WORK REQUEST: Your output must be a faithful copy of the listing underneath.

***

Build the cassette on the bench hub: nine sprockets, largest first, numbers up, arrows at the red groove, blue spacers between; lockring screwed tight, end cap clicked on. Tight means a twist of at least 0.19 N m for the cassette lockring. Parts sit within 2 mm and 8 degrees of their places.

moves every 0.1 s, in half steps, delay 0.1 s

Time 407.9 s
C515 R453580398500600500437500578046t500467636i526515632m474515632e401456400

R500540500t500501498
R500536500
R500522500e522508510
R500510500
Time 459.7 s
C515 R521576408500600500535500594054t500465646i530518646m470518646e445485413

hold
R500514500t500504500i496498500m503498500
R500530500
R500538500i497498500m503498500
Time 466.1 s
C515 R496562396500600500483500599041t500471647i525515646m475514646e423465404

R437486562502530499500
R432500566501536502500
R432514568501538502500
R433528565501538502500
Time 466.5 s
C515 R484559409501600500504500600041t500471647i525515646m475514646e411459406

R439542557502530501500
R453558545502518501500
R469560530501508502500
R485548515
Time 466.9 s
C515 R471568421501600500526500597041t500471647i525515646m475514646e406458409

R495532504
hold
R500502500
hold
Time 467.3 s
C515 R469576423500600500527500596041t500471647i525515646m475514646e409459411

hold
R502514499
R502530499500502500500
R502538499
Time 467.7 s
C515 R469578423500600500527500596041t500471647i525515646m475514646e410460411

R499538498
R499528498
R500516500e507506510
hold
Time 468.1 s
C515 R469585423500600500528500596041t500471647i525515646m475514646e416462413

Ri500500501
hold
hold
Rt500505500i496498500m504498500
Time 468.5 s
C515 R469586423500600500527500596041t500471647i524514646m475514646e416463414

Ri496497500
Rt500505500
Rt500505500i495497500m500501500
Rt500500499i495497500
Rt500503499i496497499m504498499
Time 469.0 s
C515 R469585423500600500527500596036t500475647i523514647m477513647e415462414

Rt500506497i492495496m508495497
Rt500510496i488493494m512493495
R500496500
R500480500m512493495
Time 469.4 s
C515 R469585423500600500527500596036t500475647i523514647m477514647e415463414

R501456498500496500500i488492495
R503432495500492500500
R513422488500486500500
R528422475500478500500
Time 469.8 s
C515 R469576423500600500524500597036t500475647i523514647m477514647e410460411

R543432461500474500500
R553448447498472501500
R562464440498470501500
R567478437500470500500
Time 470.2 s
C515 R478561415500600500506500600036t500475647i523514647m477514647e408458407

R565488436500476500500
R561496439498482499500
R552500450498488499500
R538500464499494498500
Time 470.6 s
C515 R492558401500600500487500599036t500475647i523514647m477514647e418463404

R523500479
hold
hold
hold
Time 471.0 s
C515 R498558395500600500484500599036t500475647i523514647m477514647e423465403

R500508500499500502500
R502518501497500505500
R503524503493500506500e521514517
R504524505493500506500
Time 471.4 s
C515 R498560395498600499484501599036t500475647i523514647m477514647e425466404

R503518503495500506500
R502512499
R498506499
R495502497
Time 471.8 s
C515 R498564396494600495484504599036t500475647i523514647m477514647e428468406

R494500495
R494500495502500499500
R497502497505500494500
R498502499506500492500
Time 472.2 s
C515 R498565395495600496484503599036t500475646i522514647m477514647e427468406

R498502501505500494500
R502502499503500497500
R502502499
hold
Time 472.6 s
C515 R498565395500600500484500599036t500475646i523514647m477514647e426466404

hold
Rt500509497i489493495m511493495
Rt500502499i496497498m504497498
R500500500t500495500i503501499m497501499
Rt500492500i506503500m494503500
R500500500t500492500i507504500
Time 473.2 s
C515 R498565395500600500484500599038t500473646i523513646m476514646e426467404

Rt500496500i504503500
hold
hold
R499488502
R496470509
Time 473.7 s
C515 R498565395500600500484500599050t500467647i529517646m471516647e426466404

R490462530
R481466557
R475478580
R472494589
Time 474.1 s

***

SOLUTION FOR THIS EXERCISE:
Build the cassette on the bench hub: nine sprockets, largest first, numbers up, arrows at the red groove, blue spacers between; lockring screwed tight, end cap clicked on. Tight means a twist of at least 0.19 N m for the cassette lockring. Parts sit within 2 mm and 8 degrees of their places.

moves every 0.1 s, in half steps, delay 0.1 s

Time 407.9 s
C515 R453580398500600500437500578046t500467636i526515632m474515632e401456400

R500540500t500501498
R500536500
R500522500e522508510
R500510500
Time 459.7 s
C515 R521576408500600500535500594054t500465646i530518646m470518646e445485413

hold
R500514500t500504500i496498500m503498500
R500530500
R500538500i497498500m503498500
Time 466.1 s
C515 R496562396500600500483500599041t500471647i525515646m475514646e423465404

R437486562502530499500
R432500566501536502500
R432514568501538502500
R433528565501538502500
Time 466.5 s
C515 R484559409501600500504500600041t500471647i525515646m475514646e411459406

R439542557502530501500
R453558545502518501500
R469560530501508502500
R485548515
Time 466.9 s
C515 R471568421501600500526500597041t500471647i525515646m475514646e406458409

R495532504
hold
R500502500
hold
Time 467.3 s
C515 R469576423500600500527500596041t500471647i525515646m475514646e409459411

hold
R502514499
R502530499500502500500
R502538499
Time 467.7 s
C515 R469578423500600500527500596041t500471647i525515646m475514646e410460411

R499538498
R499528498
R500516500e507506510
hold
Time 468.1 s
C515 R469585423500600500528500596041t500471647i525515646m475514646e416462413

Ri500500501
hold
hold
Rt500505500i496498500m504498500
Time 468.5 s
C515 R469586423500600500527500596041t500471647i524514646m475514646e416463414

Ri496497500
Rt500505500
Rt500505500i495497500m500501500
Rt500500499i495497500
Rt500503499i496497499m504498499
Time 469.0 s
C515 R469585423500600500527500596036t500475647i523514647m477513647e415462414

Rt500506497i492495496m508495497
Rt500510496i488493494m512493495
R500496500
R500480500m512493495
Time 469.4 s
C515 R469585423500600500527500596036t500475647i523514647m477514647e415463414

R501456498500496500500i488492495
R503432495500492500500
R513422488500486500500
R528422475500478500500
Time 469.8 s
C515 R469576423500600500524500597036t500475647i523514647m477514647e410460411

R543432461500474500500
R553448447498472501500
R562464440498470501500
R567478437500470500500
Time 470.2 s
C515 R478561415500600500506500600036t500475647i523514647m477514647e408458407

R565488436500476500500
R561496439498482499500
R552500450498488499500
R538500464499494498500
Time 470.6 s
C515 R492558401500600500487500599036t500475647i523514647m477514647e418463404

R523500479
hold
hold
hold
Time 471.0 s
C515 R498558395500600500484500599036t500475647i523514647m477514647e423465403

R500508500499500502500
R502518501497500505500
R503524503493500506500e521514517
R504524505493500506500
Time 471.4 s
C515 R498560395498600499484501599036t500475647i523514647m477514647e425466404

R503518503495500506500
R502512499
R498506499
R495502497
Time 471.8 s
C515 R498564396494600495484504599036t500475647i523514647m477514647e428468406

R494500495
R494500495502500499500
R497502497505500494500
R498502499506500492500
Time 472.2 s
C515 R498565395495600496484503599036t500475646i522514647m477514647e427468406

R498502501505500494500
R502502499503500497500
R502502499
hold
Time 472.6 s
C515 R498565395500600500484500599036t500475646i523514647m477514647e426466404

hold
Rt500509497i489493495m511493495
Rt500502499i496497498m504497498
R500500500t500495500i503501499m497501499
Rt500492500i506503500m494503500
R500500500t500492500i507504500
Time 473.2 s
C515 R498565395500600500484500599038t500473646i523513646m476514646e426467404

Rt500496500i504503500
hold
hold
R499488502
R496470509
Time 473.7 s
C515 R498565395500600500484500599050t500467647i529517646m471516647e426466404

R490462530
R481466557
R475478580
R472494589
Time 474.1 s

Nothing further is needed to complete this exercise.